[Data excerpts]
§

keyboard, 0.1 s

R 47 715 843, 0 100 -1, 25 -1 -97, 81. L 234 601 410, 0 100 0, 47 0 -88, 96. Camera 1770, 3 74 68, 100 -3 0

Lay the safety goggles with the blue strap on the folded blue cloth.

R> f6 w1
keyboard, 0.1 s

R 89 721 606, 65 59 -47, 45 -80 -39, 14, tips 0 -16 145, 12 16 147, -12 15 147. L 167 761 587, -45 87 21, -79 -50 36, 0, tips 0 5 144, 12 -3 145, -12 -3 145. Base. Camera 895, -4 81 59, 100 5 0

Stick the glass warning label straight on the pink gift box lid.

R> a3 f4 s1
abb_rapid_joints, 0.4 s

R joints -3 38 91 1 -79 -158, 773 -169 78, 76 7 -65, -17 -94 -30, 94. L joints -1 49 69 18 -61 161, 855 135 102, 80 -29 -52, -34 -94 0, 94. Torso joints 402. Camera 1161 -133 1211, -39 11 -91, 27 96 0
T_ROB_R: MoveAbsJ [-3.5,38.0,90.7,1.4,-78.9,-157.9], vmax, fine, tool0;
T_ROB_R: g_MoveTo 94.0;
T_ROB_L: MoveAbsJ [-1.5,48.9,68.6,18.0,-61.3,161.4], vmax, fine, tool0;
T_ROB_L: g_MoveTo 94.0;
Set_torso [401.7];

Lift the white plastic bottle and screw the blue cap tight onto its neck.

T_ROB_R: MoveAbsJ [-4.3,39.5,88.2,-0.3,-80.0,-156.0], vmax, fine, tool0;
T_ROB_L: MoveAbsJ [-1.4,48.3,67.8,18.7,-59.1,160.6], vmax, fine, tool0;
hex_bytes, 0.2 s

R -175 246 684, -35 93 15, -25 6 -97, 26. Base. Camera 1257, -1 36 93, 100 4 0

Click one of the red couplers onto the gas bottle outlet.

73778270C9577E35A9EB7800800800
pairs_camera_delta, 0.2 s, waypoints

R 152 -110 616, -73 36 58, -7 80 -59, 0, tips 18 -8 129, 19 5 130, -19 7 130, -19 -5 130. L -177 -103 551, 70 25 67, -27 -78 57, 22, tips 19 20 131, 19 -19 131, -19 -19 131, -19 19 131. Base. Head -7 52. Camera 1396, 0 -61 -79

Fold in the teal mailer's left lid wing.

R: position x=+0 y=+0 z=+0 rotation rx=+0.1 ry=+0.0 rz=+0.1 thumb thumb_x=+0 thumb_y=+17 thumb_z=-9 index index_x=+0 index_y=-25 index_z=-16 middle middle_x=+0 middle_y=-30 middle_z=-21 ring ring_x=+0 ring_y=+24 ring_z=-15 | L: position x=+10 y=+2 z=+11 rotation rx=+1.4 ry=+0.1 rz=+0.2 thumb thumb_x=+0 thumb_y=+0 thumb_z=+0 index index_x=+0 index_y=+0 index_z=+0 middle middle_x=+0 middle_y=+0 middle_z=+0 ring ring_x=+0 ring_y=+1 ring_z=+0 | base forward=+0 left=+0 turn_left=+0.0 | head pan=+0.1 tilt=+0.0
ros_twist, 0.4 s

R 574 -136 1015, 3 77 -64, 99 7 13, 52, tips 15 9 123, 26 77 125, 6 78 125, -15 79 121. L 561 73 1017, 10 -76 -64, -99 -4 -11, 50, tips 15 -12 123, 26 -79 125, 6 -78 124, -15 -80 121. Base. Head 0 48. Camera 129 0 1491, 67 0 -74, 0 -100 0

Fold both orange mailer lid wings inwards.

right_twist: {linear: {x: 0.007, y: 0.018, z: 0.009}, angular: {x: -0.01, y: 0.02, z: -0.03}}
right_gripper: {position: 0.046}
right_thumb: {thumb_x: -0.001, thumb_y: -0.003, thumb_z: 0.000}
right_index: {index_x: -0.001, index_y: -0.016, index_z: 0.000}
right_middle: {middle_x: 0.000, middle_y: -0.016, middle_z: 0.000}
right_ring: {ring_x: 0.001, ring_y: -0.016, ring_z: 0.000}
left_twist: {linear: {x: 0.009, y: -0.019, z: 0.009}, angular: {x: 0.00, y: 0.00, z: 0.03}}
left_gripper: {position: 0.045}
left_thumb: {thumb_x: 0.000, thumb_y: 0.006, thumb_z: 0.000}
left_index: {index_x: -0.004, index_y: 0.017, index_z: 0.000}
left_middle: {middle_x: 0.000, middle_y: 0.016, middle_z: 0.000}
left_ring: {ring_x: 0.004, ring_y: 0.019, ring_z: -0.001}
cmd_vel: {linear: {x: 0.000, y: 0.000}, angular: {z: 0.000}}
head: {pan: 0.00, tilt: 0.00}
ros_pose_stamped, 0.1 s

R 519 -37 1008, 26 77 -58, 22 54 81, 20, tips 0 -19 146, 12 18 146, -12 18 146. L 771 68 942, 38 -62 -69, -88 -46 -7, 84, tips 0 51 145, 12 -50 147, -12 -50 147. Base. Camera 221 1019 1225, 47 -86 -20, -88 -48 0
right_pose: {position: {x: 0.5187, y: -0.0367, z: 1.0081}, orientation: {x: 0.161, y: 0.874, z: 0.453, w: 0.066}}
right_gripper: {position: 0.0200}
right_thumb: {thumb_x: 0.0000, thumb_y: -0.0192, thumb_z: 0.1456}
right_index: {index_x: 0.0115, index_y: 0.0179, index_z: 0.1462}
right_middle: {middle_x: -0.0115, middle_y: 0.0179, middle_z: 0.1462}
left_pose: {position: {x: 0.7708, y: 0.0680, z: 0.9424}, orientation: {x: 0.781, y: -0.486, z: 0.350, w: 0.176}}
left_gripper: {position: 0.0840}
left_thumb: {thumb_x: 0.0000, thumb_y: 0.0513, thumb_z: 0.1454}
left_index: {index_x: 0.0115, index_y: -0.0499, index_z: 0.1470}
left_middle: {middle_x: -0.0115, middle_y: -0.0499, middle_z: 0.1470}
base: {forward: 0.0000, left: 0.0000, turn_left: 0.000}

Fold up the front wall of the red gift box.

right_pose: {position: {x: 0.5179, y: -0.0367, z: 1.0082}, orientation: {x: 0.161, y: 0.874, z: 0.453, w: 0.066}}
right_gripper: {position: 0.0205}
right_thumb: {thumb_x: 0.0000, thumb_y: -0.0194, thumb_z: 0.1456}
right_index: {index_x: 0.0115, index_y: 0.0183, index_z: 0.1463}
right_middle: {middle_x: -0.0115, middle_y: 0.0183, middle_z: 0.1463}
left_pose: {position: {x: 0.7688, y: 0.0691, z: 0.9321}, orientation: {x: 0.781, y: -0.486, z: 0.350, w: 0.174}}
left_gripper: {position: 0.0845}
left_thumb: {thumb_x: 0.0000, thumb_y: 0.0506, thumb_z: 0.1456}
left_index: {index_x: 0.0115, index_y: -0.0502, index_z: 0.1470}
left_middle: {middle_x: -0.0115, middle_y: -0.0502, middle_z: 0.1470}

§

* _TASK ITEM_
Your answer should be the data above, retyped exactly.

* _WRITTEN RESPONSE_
keyboard, 0.1 s

R 47 715 843, 0 100 -1, 25 -1 -97, 81. L 234 601 410, 0 100 0, 47 0 -88, 96. Camera 1770, 3 74 68, 100 -3 0

Lay the safety goggles with the blue strap on the folded blue cloth.

R> f6 w1
keyboard, 0.1 s

R 89 721 606, 65 59 -47, 45 -80 -39, 14, tips 0 -16 145, 12 16 147, -12 15 147. L 167 761 587, -45 87 21, -79 -50 36, 0, tips 0 5 144, 12 -3 145, -12 -3 145. Base. Camera 895, -4 81 59, 100 5 0

Stick the glass warning label straight on the pink gift box lid.

R> a3 f4 s1
abb_rapid_joints, 0.4 s

R joints -3 38 91 1 -79 -158, 773 -169 78, 76 7 -65, -17 -94 -30, 94. L joints -1 49 69 18 -61 161, 855 135 102, 80 -29 -52, -34 -94 0, 94. Torso joints 402. Camera 1161 -133 1211, -39 11 -91, 27 96 0
T_ROB_R: MoveAbsJ [-3.5,38.0,90.7,1.4,-78.9,-157.9], vmax, fine, tool0;
T_ROB_R: g_MoveTo 94.0;
T_ROB_L: MoveAbsJ [-1.5,48.9,68.6,18.0,-61.3,161.4], vmax, fine, tool0;
T_ROB_L: g_MoveTo 94.0;
Set_torso [401.7];

Lift the white plastic bottle and screw the blue cap tight onto its neck.

T_ROB_R: MoveAbsJ [-4.3,39.5,88.2,-0.3,-80.0,-156.0], vmax, fine, tool0;
T_ROB_L: MoveAbsJ [-1.4,48.3,67.8,18.7,-59.1,160.6], vmax, fine, tool0;
hex_bytes, 0.2 s

R -175 246 684, -35 93 15, -25 6 -97, 26. Base. Camera 1257, -1 36 93, 100 4 0

Click one of the red couplers onto the gas bottle outlet.

73778270C9577E35A9EB7800800800
pairs_camera_delta, 0.2 s, waypoints

R 152 -110 616, -73 36 58, -7 80 -59, 0, tips 18 -8 129, 19 5 130, -19 7 130, -19 -5 130. L -177 -103 551, 70 25 67, -27 -78 57, 22, tips 19 20 131, 19 -19 131, -19 -19 131, -19 19 131. Base. Head -7 52. Camera 1396, 0 -61 -79

Fold in the teal mailer's left lid wing.

R: position x=+0 y=+0 z=+0 rotation rx=+0.1 ry=+0.0 rz=+0.1 thumb thumb_x=+0 thumb_y=+17 thumb_z=-9 index index_x=+0 index_y=-25 index_z=-16 middle middle_x=+0 middle_y=-30 middle_z=-21 ring ring_x=+0 ring_y=+24 ring_z=-15 | L: position x=+10 y=+2 z=+11 rotation rx=+1.4 ry=+0.1 rz=+0.2 thumb thumb_x=+0 thumb_y=+0 thumb_z=+0 index index_x=+0 index_y=+0 index_z=+0 middle middle_x=+0 middle_y=+0 middle_z=+0 ring ring_x=+0 ring_y=+1 ring_z=+0 | base forward=+0 left=+0 turn_left=+0.0 | head pan=+0.1 tilt=+0.0
ros_twist, 0.4 s

R 574 -136 1015, 3 77 -64, 99 7 13, 52, tips 15 9 123, 26 77 125, 6 78 125, -15 79 121. L 561 73 1017, 10 -76 -64, -99 -4 -11, 50, tips 15 -12 123, 26 -79 125, 6 -78 124, -15 -80 121. Base. Head 0 48. Camera 129 0 1491, 67 0 -74, 0 -100 0

Fold both orange mailer lid wings inwards.

right_twist: {linear: {x: 0.007, y: 0.018, z: 0.009}, angular: {x: -0.01, y: 0.02, z: -0.03}}
right_gripper: {position: 0.046}
right_thumb: {thumb_x: -0.001, thumb_y: -0.003, thumb_z: 0.000}
right_index: {index_x: -0.001, index_y: -0.016, index_z: 0.000}
right_middle: {middle_x: 0.000, middle_y: -0.016, middle_z: 0.000}
right_ring: {ring_x: 0.001, ring_y: -0.016, ring_z: 0.000}
left_twist: {linear: {x: 0.009, y: -0.019, z: 0.009}, angular: {x: 0.00, y: 0.00, z: 0.03}}
left_gripper: {position: 0.045}
left_thumb: {thumb_x: 0.000, thumb_y: 0.006, thumb_z: 0.000}
left_index: {index_x: -0.004, index_y: 0.017, index_z: 0.000}
left_middle: {middle_x: 0.000, middle_y: 0.016, middle_z: 0.000}
left_ring: {ring_x: 0.004, ring_y: 0.019, ring_z: -0.001}
cmd_vel: {linear: {x: 0.000, y: 0.000}, angular: {z: 0.000}}
head: {pan: 0.00, tilt: 0.00}
ros_pose_stamped, 0.1 s

R 519 -37 1008, 26 77 -58, 22 54 81, 20, tips 0 -19 146, 12 18 146, -12 18 146. L 771 68 942, 38 -62 -69, -88 -46 -7, 84, tips 0 51 145, 12 -50 147, -12 -50 147. Base. Camera 221 1019 1225, 47 -86 -20, -88 -48 0
right_pose: {position: {x: 0.5187, y: -0.0367, z: 1.0081}, orientation: {x: 0.161, y: 0.874, z: 0.453, w: 0.066}}
right_gripper: {position: 0.0200}
right_thumb: {thumb_x: 0.0000, thumb_y: -0.0192, thumb_z: 0.1456}
right_index: {index_x: 0.0115, index_y: 0.0179, index_z: 0.1462}
right_middle: {middle_x: -0.0115, middle_y: 0.0179, middle_z: 0.1462}
left_pose: {position: {x: 0.7708, y: 0.0680, z: 0.9424}, orientation: {x: 0.781, y: -0.486, z: 0.350, w: 0.176}}
left_gripper: {position: 0.0840}
left_thumb: {thumb_x: 0.0000, thumb_y: 0.0513, thumb_z: 0.1454}
left_index: {index_x: 0.0115, index_y: -0.0499, index_z: 0.1470}
left_middle: {middle_x: -0.0115, middle_y: -0.0499, middle_z: 0.1470}
base: {forward: 0.0000, left: 0.0000, turn_left: 0.000}

Fold up the front wall of the red gift box.

right_pose: {position: {x: 0.5179, y: -0.0367, z: 1.0082}, orientation: {x: 0.161, y: 0.874, z: 0.453, w: 0.066}}
right_gripper: {position: 0.0205}
right_thumb: {thumb_x: 0.0000, thumb_y: -0.0194, thumb_z: 0.1456}
right_index: {index_x: 0.0115, index_y: 0.0183, index_z: 0.1463}
right_middle: {middle_x: -0.0115, middle_y: 0.0183, middle_z: 0.1463}
left_pose: {position: {x: 0.7688, y: 0.0691, z: 0.9321}, orientation: {x: 0.781, y: -0.486, z: 0.350, w: 0.174}}
left_gripper: {position: 0.0845}
left_thumb: {thumb_x: 0.0000, thumb_y: 0.0506, thumb_z: 0.1456}
left_index: {index_x: 0.0115, index_y: -0.0502, index_z: 0.1470}
left_middle: {middle_x: -0.0115, middle_y: -0.0502, middle_z: 0.1470}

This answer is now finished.